2009年12月7日
米検索大手グーグルが日本向けの新サービスを相次いで投入している。これまでヤフー日本法人に後れをとっていたが、無料で使える新サービスや初めてのテレビCMを打ち出すなど、利用者の拡大に躍起になっている。
グーグルは7日、自分の声で検索ができる「音声検索」サービスを携帯電話向けに始めた。「渋谷のおいしい居酒屋」と話しかけると、携帯のマイクを通じてネット上で検索され、店のリストが表示される。グーグルの携帯向けOS(基本ソフト)の「アンドロイド」搭載型か、米アップルのiPhoneで利用できる。
11月から一般利用者向けにキャンペーンを開始し、初めてテレビCMを流している。今月3日には、独自の日本語入力ソフトの無料配布も始めた。
米国に次いで世界2位の広告市場である日本は、グーグルにとっても重要だ。しかし米国では検索シェアの6割を占めるグーグルも、日本では1996年に先行してサービスを始めたヤフー日本法人に水をあけられてきた。ある調査会社の担当者は「米国ではやっていないネットオークションなど、日本独自の現地に合わせたサービスをうまく提供してきたのがヤフー日本法人の強み」と分析する。

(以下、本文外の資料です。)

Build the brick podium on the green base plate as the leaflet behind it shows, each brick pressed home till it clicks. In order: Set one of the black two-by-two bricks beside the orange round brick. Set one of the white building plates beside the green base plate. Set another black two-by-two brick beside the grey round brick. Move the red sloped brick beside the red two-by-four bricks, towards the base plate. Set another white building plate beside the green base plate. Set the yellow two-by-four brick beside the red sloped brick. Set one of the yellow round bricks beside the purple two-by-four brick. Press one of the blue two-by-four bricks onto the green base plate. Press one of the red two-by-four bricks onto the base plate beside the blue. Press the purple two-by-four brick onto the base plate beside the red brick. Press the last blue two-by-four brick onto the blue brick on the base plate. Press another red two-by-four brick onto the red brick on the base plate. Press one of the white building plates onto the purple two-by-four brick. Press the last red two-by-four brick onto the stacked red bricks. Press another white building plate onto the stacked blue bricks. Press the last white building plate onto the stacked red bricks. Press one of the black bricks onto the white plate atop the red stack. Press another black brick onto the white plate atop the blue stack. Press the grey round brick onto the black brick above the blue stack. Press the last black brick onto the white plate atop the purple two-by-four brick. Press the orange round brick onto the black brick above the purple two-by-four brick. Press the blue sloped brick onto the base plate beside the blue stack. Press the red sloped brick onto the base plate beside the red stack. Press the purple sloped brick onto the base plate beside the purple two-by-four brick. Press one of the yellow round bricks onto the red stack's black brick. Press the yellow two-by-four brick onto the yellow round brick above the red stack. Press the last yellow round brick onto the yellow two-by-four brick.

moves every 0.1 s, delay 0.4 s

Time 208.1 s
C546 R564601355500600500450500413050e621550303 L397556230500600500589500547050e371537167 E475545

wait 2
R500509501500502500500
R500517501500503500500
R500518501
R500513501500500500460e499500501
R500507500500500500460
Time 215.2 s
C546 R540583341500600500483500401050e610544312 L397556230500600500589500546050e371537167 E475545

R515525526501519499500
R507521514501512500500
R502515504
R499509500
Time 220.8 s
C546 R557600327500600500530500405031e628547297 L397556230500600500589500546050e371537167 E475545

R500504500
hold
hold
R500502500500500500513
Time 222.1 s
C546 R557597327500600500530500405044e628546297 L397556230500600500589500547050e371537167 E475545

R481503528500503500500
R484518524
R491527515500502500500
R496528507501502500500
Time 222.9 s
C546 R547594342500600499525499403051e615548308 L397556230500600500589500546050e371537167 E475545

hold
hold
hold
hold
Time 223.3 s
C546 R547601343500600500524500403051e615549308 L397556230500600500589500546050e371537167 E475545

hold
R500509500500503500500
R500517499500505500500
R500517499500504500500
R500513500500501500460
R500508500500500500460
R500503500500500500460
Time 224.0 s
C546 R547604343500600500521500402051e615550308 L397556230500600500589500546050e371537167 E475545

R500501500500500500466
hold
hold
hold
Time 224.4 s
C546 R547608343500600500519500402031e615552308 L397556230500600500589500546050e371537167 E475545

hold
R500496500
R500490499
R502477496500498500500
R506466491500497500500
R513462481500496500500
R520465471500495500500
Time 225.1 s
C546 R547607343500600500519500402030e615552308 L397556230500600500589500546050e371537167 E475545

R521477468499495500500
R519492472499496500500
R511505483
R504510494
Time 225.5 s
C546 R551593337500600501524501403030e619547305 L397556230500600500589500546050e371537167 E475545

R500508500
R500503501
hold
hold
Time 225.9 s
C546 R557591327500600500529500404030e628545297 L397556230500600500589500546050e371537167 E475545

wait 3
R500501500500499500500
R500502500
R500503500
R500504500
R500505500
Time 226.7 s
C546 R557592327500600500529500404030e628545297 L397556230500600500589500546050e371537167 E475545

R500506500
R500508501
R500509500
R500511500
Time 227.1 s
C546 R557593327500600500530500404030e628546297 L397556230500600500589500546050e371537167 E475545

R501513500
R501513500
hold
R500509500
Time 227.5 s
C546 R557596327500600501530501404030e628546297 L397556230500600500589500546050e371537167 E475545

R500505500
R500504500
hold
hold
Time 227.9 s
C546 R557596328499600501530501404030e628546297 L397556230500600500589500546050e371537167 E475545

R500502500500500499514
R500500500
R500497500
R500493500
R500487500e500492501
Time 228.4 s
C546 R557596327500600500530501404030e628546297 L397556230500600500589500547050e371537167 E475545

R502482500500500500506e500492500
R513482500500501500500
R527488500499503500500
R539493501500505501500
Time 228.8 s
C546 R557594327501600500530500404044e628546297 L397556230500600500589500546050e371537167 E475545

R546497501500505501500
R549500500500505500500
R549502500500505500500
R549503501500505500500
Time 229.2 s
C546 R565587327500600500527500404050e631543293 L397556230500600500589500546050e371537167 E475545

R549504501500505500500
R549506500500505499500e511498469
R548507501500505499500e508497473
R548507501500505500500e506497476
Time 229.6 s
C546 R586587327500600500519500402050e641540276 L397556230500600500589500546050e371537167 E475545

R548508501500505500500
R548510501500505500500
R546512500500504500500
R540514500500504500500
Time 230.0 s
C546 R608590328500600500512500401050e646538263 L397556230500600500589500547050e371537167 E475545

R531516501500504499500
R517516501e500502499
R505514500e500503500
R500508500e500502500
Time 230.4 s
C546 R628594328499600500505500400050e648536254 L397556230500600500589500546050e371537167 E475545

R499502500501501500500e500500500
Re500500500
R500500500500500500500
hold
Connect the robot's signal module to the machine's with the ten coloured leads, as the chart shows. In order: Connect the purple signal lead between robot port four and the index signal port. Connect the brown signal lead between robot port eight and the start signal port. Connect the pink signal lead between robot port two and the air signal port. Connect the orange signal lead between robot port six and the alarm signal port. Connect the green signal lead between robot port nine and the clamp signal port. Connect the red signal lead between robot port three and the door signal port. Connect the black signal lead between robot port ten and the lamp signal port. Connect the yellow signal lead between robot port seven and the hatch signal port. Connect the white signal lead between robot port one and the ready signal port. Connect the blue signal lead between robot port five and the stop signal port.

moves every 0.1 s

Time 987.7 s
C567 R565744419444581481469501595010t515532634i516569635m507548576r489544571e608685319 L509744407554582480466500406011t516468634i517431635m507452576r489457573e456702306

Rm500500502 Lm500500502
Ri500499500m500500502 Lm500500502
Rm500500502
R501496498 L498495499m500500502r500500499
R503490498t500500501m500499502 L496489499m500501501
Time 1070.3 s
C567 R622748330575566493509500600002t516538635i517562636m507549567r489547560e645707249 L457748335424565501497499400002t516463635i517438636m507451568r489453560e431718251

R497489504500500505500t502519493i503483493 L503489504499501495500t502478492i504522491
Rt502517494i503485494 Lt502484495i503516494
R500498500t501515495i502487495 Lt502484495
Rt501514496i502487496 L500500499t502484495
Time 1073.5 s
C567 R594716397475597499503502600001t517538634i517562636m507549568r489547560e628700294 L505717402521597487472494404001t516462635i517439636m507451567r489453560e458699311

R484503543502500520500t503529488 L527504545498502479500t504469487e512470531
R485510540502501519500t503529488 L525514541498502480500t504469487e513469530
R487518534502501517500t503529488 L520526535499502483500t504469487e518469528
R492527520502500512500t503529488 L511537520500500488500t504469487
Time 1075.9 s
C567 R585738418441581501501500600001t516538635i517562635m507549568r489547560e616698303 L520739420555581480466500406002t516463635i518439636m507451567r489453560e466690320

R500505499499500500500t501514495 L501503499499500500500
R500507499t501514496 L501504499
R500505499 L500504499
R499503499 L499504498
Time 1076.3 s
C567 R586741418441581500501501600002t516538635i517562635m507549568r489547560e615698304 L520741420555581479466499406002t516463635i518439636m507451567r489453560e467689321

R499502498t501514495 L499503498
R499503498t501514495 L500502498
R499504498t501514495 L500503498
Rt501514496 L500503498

そこでグーグルも急ぐのが、日本に根ざした新サービスだ。3日には、主要な広告主などを集めた会合を東京で開催。米国から駆けつけたパトリック・ピシェットCFO(最高財務責任者)も「日本は重要市場。現地のニーズに合うサービスを出していく」と強調した。
国内の自宅パソコンからのグーグルの利用者(推計値)は、今年10月にはヤフーの7割近くに迫ってきた。ヤフー関係者は「グーグルの拡大は脅威だ」と危機感を隠さない。(五十嵐大介)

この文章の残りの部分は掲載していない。